LAMPUNG (PI) Praktisi Hukum Lampung, Candra Guna, S.H., angkat bicara dan siap mengambil langkah tegas terkait mencuatnya dugaan praktik pungutan liar (pungli) terstruktur terhadap armada angkutan batu bara. Praktik ilegal ini diduga terjadi di sepanjang jalur lintas tengah Sumatera, mulai dari perbatasan Martapura, Kabupaten Way Kanan, hingga Kabupaten Lampung Utara.
Candra Guna menyatakan akan melaporkan temuan dan dugaan keterlibatan sejumlah oknum ini ke Komisi III DPR RI dan Kapolri,demi mengusut tuntas mafia pungli yang meresahkan tersebut wabil khusus pungli terhadap arnada batu bara di wilayah lampung.

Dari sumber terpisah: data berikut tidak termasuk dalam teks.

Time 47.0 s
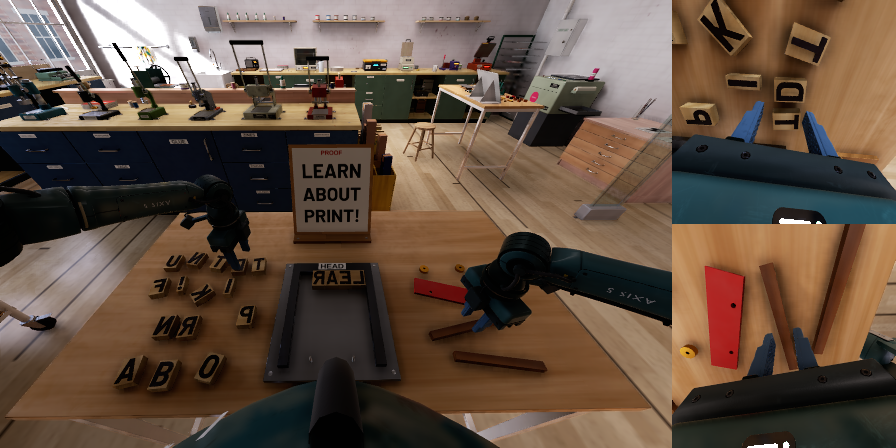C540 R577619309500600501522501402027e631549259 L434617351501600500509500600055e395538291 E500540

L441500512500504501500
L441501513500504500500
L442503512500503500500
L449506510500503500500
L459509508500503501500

Modus Operandi yang di jalankan mereka Berkedok Jasa Transportasi berdasarkan informasi yang dihimpun, dugaan pungli ini dikelola secara rapi dan terstruktur oleh kelompok yang diduga dipimpin oleh oknum berinisial SOBRI Cs. Mirisnya, gerakan ini diduga turut dibekingi oleh oknum institusi militer aktif berinisial CN yang berdinas di wilayah Lampung
Modus yang digunakan adalah melakukan pendataan terhadap setiap kendaraan muatan batu bara Over Dimension Over Loading (ODOL) yang berasal dari Sumatera Selatan (Sumsel) saat memasuki wilayah Lampung tepat nya perbatasan Waykanan Setiap armada diwajibkan membayar uang koordinasi sebesar Rp 2,2 juta untuk sekali melintas. Pembayaran dilakukan melalui transfer rekening maupun tunai di pos-pos yang berkedok lembaga jasa transportasi.
Aliran dana tersebut diduga mengalir ke sejumlah pos yang ada di Kabupaten Way Kanan hingga ke pos “Gemas-LU” di Kabupaten Lampung Utara yang dikoordinatori oleh oknum bernama Firhan.

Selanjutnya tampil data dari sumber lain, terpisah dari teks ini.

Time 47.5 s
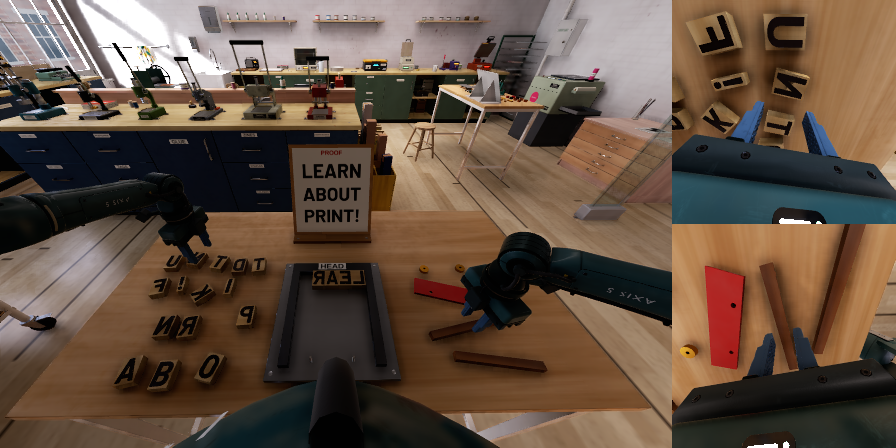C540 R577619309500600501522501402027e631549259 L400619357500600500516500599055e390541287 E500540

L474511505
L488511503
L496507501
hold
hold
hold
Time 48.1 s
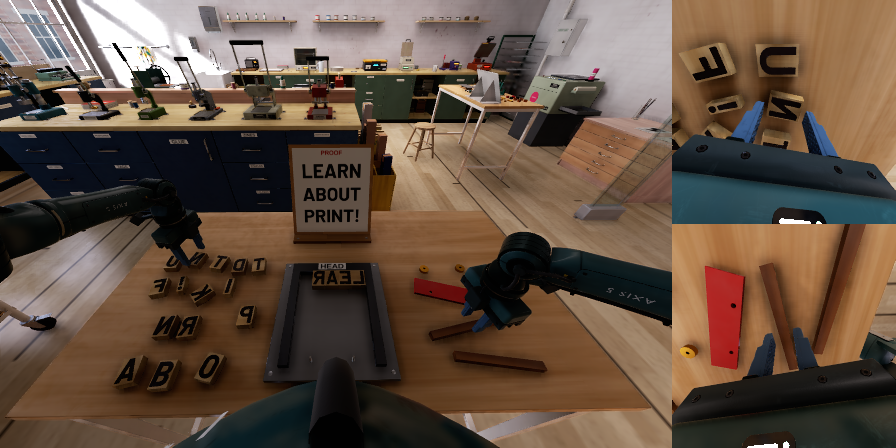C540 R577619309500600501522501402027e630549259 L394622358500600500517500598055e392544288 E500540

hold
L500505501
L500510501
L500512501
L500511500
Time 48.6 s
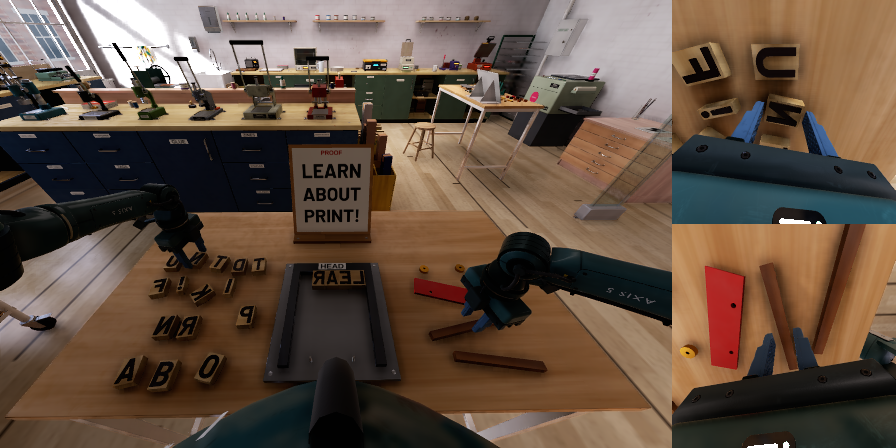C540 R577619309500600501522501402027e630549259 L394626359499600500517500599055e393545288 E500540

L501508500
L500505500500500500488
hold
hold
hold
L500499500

Kelicikan Oknum tersebut, Memanfaatkan Gerakan Masyarakat persoalan ini mulai memanas pasca-Aksi Damai penolakan armada batu bara ODOL yang dilakukan oleh Gerakan Masyarakat Lampung Utara (Gemas-LU) di Desa muara aman Kecamatan bukit kemuning beberapa waktu lalu.
Selang waktu yang tidak lama setelah aksi, Firhan selaku koordinator menyatakan pengunduran diri secara tertulis di sampaikan kepada berbagai pihak atas pengunduran dirinya. Namun, pengunduran diri tersebut diduga hanya taktik belaka untuk mendapatkan uang dari hasil pungli batu bara. Di balik layar, Firhan disinyalir memanfaatkan nama masyarakat Gemas-LU untuk menjalin komunikasi dengan oknum SOBRI seolah oknum Firhan demi meraup aliran dana dari Way Kanan untuk keuntungan pribadi.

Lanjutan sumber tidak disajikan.